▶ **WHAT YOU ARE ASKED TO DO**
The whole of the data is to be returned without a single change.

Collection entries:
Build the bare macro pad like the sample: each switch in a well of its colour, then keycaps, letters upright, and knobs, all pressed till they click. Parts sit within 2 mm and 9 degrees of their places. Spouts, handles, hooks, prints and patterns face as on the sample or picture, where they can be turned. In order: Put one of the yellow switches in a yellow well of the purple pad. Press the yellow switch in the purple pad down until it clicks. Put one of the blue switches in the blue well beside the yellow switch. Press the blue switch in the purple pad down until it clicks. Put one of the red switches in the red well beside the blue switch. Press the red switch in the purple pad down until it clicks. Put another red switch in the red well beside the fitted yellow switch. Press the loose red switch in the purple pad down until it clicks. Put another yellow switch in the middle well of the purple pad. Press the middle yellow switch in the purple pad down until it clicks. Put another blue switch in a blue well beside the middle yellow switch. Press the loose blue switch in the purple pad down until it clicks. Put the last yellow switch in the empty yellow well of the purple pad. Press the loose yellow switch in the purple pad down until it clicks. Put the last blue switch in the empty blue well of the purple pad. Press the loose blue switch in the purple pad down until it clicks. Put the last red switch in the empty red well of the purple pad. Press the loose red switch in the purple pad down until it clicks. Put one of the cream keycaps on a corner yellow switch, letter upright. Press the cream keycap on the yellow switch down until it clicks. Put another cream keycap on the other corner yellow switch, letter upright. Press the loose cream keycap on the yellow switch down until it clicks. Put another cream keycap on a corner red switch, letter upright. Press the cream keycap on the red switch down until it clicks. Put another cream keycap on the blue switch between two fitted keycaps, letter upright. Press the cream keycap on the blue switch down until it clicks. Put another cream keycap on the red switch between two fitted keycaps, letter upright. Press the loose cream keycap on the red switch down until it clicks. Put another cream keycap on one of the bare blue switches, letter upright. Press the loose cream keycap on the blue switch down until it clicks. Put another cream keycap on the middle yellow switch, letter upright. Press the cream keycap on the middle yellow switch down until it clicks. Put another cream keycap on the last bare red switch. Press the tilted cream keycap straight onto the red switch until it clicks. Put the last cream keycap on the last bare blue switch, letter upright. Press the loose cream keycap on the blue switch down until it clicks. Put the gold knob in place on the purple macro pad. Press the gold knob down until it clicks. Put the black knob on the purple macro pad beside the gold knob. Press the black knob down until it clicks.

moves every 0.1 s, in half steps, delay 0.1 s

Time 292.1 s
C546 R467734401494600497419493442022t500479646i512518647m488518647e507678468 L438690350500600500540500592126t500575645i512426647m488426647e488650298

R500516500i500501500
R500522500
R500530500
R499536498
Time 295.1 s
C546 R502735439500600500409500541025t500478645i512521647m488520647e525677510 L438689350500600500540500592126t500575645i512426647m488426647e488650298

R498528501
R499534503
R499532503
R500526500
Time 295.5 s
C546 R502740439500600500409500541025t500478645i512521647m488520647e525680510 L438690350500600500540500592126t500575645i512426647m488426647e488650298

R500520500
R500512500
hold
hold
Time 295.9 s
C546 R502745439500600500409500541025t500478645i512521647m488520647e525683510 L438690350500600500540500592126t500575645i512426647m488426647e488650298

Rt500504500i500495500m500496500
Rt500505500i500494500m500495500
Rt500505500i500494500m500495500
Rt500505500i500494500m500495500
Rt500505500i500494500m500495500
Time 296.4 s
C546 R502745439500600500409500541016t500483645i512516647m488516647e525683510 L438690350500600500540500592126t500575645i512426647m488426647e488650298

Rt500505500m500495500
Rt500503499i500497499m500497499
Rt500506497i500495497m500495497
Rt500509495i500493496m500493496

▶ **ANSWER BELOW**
Build the bare macro pad like the sample: each switch in a well of its colour, then keycaps, letters upright, and knobs, all pressed till they click. Parts sit within 2 mm and 9 degrees of their places. Spouts, handles, hooks, prints and patterns face as on the sample or picture, where they can be turned. In order: Put one of the yellow switches in a yellow well of the purple pad. Press the yellow switch in the purple pad down until it clicks. Put one of the blue switches in the blue well beside the yellow switch. Press the blue switch in the purple pad down until it clicks. Put one of the red switches in the red well beside the blue switch. Press the red switch in the purple pad down until it clicks. Put another red switch in the red well beside the fitted yellow switch. Press the loose red switch in the purple pad down until it clicks. Put another yellow switch in the middle well of the purple pad. Press the middle yellow switch in the purple pad down until it clicks. Put another blue switch in a blue well beside the middle yellow switch. Press the loose blue switch in the purple pad down until it clicks. Put the last yellow switch in the empty yellow well of the purple pad. Press the loose yellow switch in the purple pad down until it clicks. Put the last blue switch in the empty blue well of the purple pad. Press the loose blue switch in the purple pad down until it clicks. Put the last red switch in the empty red well of the purple pad. Press the loose red switch in the purple pad down until it clicks. Put one of the cream keycaps on a corner yellow switch, letter upright. Press the cream keycap on the yellow switch down until it clicks. Put another cream keycap on the other corner yellow switch, letter upright. Press the loose cream keycap on the yellow switch down until it clicks. Put another cream keycap on a corner red switch, letter upright. Press the cream keycap on the red switch down until it clicks. Put another cream keycap on the blue switch between two fitted keycaps, letter upright. Press the cream keycap on the blue switch down until it clicks. Put another cream keycap on the red switch between two fitted keycaps, letter upright. Press the loose cream keycap on the red switch down until it clicks. Put another cream keycap on one of the bare blue switches, letter upright. Press the loose cream keycap on the blue switch down until it clicks. Put another cream keycap on the middle yellow switch, letter upright. Press the cream keycap on the middle yellow switch down until it clicks. Put another cream keycap on the last bare red switch. Press the tilted cream keycap straight onto the red switch until it clicks. Put the last cream keycap on the last bare blue switch, letter upright. Press the loose cream keycap on the blue switch down until it clicks. Put the gold knob in place on the purple macro pad. Press the gold knob down until it clicks. Put the black knob on the purple macro pad beside the gold knob. Press the black knob down until it clicks.

moves every 0.1 s, in half steps, delay 0.1 s

Time 292.1 s
C546 R467734401494600497419493442022t500479646i512518647m488518647e507678468 L438690350500600500540500592126t500575645i512426647m488426647e488650298

R500516500i500501500
R500522500
R500530500
R499536498
Time 295.1 s
C546 R502735439500600500409500541025t500478645i512521647m488520647e525677510 L438689350500600500540500592126t500575645i512426647m488426647e488650298

R498528501
R499534503
R499532503
R500526500
Time 295.5 s
C546 R502740439500600500409500541025t500478645i512521647m488520647e525680510 L438690350500600500540500592126t500575645i512426647m488426647e488650298

R500520500
R500512500
hold
hold
Time 295.9 s
C546 R502745439500600500409500541025t500478645i512521647m488520647e525683510 L438690350500600500540500592126t500575645i512426647m488426647e488650298

Rt500504500i500495500m500496500
Rt500505500i500494500m500495500
Rt500505500i500494500m500495500
Rt500505500i500494500m500495500
Rt500505500i500494500m500495500
Time 296.4 s
C546 R502745439500600500409500541016t500483645i512516647m488516647e525683510 L438690350500600500540500592126t500575645i512426647m488426647e488650298

Rt500505500m500495500
Rt500503499i500497499m500497499
Rt500506497i500495497m500495497
Rt500509495i500493496m500493496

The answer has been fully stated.